構造複雑化の質的な差異として現れる創発的特性

東京大学が「因果を打ち破って充電」する量子電池を発表

(※量子力学の扱う小さな世界では時間は存在しないとする意見も存在します。この意見では「時間は巨視的なシステムの創発的な特性」として理解されています。つまり小さな世界では時間が存在しないものの、システム全体が大きくなるにつれて時間の特性が後付けされる(創発される)と考えられています)

 

量子電池に関する解説記事の中の特に興味深い部分があったので引用した。

 

ある単純なシステムには存在しない、必要ないルールや機能や秩序(特性)がある。存在しない、必要ないものなので単純なシステムの中にいるものにはそれがなにか気づかない。

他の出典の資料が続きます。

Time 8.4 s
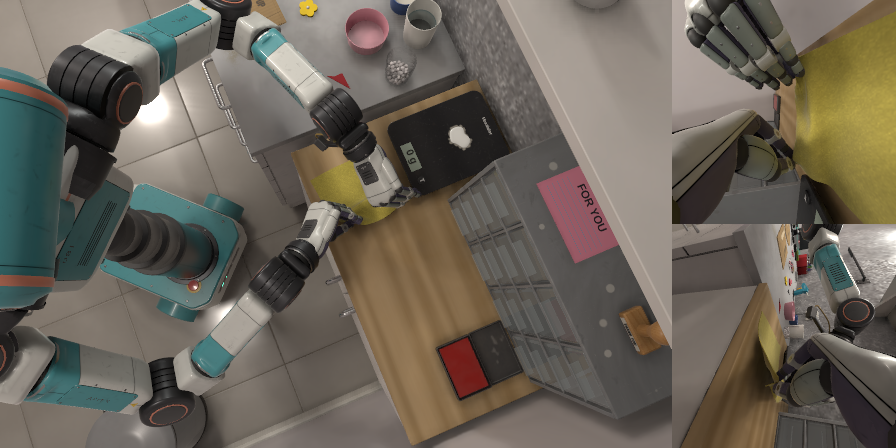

しかし、システムが高度化複雑化することで、今までにない特性である時間が生じる、これが量子力学からニュートン力学へと移行するということなのかもしれない。

これを人間の脳に当てはめるなら、元々の様々な事象に対処する個々の機能には意識は存在していない。ただこれらの機能の一定以上が集まるなどして脳が複雑化した結果、統合体としての特性としての意識を獲得することになった(インタープリターにより)ということかもしれない。

そして、人間が「とっさの」行動について、何も考えていないというのは自然なことであって、意識は因果的に先行していないということがむしろ自然で科学的な裏付けもあるのかもしれない。そして「とっさの」行動は、意識が存在しない故に故意がなく無罪、となるわけではなく、ある種の出来事に対する反射的なものとして反社会的な行動を取るような機能を構築してしまった、という人格的責任に(故意責任の)非難を向ければよいのではなかろうか。